MIT spin-off raises funds for optical processor
The company was founded in 2017 by MIT researchers Nicholas Harris, Darius Bunandar, and Thomas Graham. The photonic processor technology that underlies Lightmatter was developed over four years at the MIT Research Laboratory of Electronics. The round was co-led by Matrix Partners and Spark Capital. Stan Reiss from Matrix and Santo Politi from Spark have joined Lightmatter’s board of directors.
The Lightmatter group won a $100,000 prize within MIT in 2017 for developing fully optical chips that compute using light. This means that they can work faster and using less energy than electronic circuits.
Although analog computing simple digital operations using operations were demonstrated many years ago the complexity of digital architectures, the incomplete set of photonic equivalents to electronic circuits and the need to move out of and back into the optical domain has held back the use of photonic computing.
Lightmatter has homed in on the artificial intelligence domain where digital operations are more uniform than in general purpose computing and produced a silicon chip that uses light signals, rather than electrical signals, for matrix multiplication. The system uses heated silicon channels between Mach-Zehnder interferometers to slow down, to varying degrees, optical signals that represent weights. As the signals pass through a cascade of interferometers the input weights are matrix multiplied to produce the required outputs.
In 2017 the team reported in Nature Photonics on a silicon photonic chip that includes 56 Mach-Zehnder interferometers and such a matrix of controllable wave-guides that was used to implement a neural network that recognizes four basic vowel sounds.
The system achieved 77 percent accuracy compared to about 90 percent for electronic systems but with the prospect of scaling up to outperform electronic systems.
Next: Energy efficient
Such energy-efficient photonic acceleration is particularly beneficial for neural network architectures where training is done using large datasets – and requires a lot of time and energy.

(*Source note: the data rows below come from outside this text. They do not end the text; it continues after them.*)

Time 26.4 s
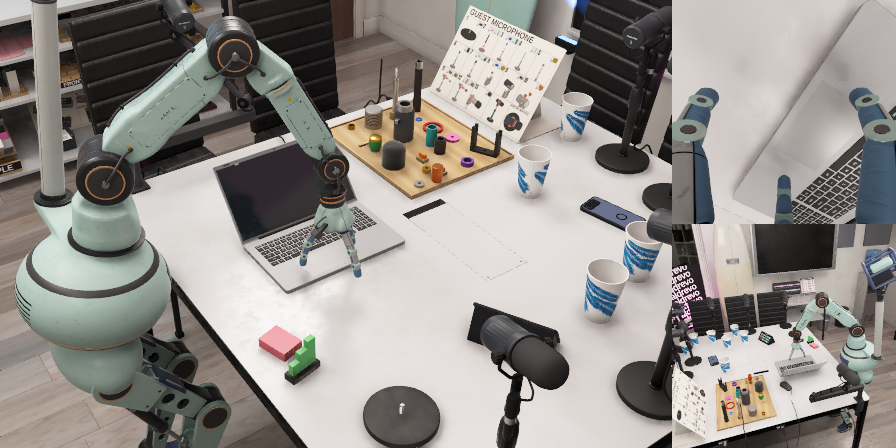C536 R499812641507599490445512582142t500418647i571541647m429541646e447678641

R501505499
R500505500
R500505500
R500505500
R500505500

“For decades, electronic computers have been at the foundation of the computational progress that has ultimately enabled the AI revolution, but AI algorithms have a voracious appetite for computational power,” said Harris, CEO of Lightmatter, in a statement. “AI is really in its infancy, and to move forward, new enabling technologies are required. At Lightmatter, we are augmenting electronic computers with photonics to power a fundamentally new kind of computer that is efficient enough to propel the next generation of AI.”